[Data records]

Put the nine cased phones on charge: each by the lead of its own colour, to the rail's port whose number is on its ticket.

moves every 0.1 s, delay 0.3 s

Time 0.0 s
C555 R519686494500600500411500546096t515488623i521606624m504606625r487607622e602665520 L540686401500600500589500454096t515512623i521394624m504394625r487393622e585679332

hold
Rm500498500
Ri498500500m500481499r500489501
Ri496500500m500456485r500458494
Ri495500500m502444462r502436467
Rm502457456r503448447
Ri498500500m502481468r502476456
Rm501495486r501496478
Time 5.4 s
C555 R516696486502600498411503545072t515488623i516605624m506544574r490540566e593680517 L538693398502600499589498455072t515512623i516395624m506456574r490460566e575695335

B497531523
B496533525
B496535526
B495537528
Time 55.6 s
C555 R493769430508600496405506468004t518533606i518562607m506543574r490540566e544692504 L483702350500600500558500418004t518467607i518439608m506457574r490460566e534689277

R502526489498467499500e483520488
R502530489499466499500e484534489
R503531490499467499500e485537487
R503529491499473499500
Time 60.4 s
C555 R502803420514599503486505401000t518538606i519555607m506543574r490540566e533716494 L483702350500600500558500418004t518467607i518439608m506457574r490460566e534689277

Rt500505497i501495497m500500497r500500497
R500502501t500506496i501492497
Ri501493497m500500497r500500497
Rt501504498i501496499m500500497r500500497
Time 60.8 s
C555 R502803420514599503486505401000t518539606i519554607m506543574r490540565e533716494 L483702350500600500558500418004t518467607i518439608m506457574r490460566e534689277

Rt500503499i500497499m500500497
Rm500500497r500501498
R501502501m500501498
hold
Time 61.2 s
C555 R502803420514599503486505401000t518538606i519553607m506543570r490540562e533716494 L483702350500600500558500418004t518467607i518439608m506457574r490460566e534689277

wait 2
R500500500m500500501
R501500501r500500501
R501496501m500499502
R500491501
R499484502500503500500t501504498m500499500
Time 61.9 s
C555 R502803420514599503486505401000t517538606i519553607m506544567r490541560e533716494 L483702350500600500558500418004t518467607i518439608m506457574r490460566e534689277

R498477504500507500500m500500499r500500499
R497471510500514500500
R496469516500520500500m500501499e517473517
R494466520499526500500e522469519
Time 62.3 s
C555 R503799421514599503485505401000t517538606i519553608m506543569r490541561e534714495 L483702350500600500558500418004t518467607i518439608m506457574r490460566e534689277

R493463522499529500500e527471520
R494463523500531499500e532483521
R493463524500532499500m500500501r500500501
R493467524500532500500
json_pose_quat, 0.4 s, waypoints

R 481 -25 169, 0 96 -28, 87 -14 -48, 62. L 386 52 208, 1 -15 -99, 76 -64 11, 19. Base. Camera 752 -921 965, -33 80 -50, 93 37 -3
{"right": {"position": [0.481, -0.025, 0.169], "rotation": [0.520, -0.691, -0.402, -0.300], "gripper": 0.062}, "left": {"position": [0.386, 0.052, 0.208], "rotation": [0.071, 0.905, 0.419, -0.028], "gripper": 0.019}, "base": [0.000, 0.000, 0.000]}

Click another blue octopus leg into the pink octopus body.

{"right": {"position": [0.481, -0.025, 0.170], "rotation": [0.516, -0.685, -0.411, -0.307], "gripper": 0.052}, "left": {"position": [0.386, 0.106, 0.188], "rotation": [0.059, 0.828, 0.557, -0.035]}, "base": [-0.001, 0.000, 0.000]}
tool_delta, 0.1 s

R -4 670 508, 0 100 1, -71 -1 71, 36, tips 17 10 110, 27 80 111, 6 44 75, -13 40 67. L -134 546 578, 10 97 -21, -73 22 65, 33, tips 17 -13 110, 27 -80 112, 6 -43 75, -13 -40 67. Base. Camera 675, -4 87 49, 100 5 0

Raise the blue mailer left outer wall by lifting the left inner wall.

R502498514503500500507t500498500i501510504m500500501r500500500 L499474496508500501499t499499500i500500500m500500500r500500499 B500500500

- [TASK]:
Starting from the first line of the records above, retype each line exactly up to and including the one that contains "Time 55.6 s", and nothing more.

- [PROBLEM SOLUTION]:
Put the nine cased phones on charge: each by the lead of its own colour, to the rail's port whose number is on its ticket.

moves every 0.1 s, delay 0.3 s

Time 0.0 s
C555 R519686494500600500411500546096t515488623i521606624m504606625r487607622e602665520 L540686401500600500589500454096t515512623i521394624m504394625r487393622e585679332

hold
Rm500498500
Ri498500500m500481499r500489501
Ri496500500m500456485r500458494
Ri495500500m502444462r502436467
Rm502457456r503448447
Ri498500500m502481468r502476456
Rm501495486r501496478
Time 5.4 s
C555 R516696486502600498411503545072t515488623i516605624m506544574r490540566e593680517 L538693398502600499589498455072t515512623i516395624m506456574r490460566e575695335

B497531523
B496533525
B496535526
B495537528
Time 55.6 s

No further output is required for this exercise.